– Что там тебя, князь, поразило больше всего?
Дарник чуть призадумался. Про «поразило» до сих пор никто его прежде не спрашивал.
– Я ведь там и был-то всего ничего. Даже с дромона на берег не сходил, опасался, что за захват Дикеи ромеи вздумают меня схватить и казнить. Дикейских заложников и тех отпустил, когда мы уже поплыли на Крит, их прямо в море пересаживали с моего дромона на другое судно.
– Ну а все же? – настаивал Агилив. – Первый взгляд всегда бывает важным и многое определяет на будущее.

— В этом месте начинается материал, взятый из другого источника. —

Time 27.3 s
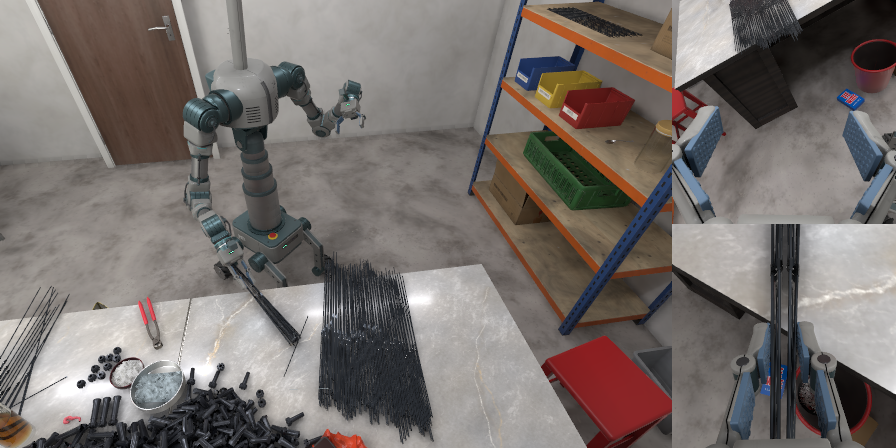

– Со мной и на дромоне, и на Крите все время был дикейский священник Паисий. Он очень ловко вел беседу про свою самую правильную веру в Иисуса Христа. И вот как раз в Царьграде я понял, почему никогда не буду креститься…
– И почему же? – Величественный старик весь обратился в слух.
– Увидев только часть Царьграда, я все равно увидел не меньше ста тысяч людей. И представил, как все они заходят в храмы и одновременно что-то просят у своего Бога. Я и подумал: ну почему мои молитвы должны быть для этого ромейского Бога важнее молитв ста тысяч других людей? Почему я, молодой, умный и сильный, должен просить себе еще больших преимуществ? По-моему, богов должно быть всегда очень много, не только у целого племени, но и у каждого рода должен быть свой собственный бог, тогда он тебе и близок, и понятен, и если он тебя в опасную минуту не спасает, то, ну что ж, значит, боги других родов и племен оказались более сильными и могущественными…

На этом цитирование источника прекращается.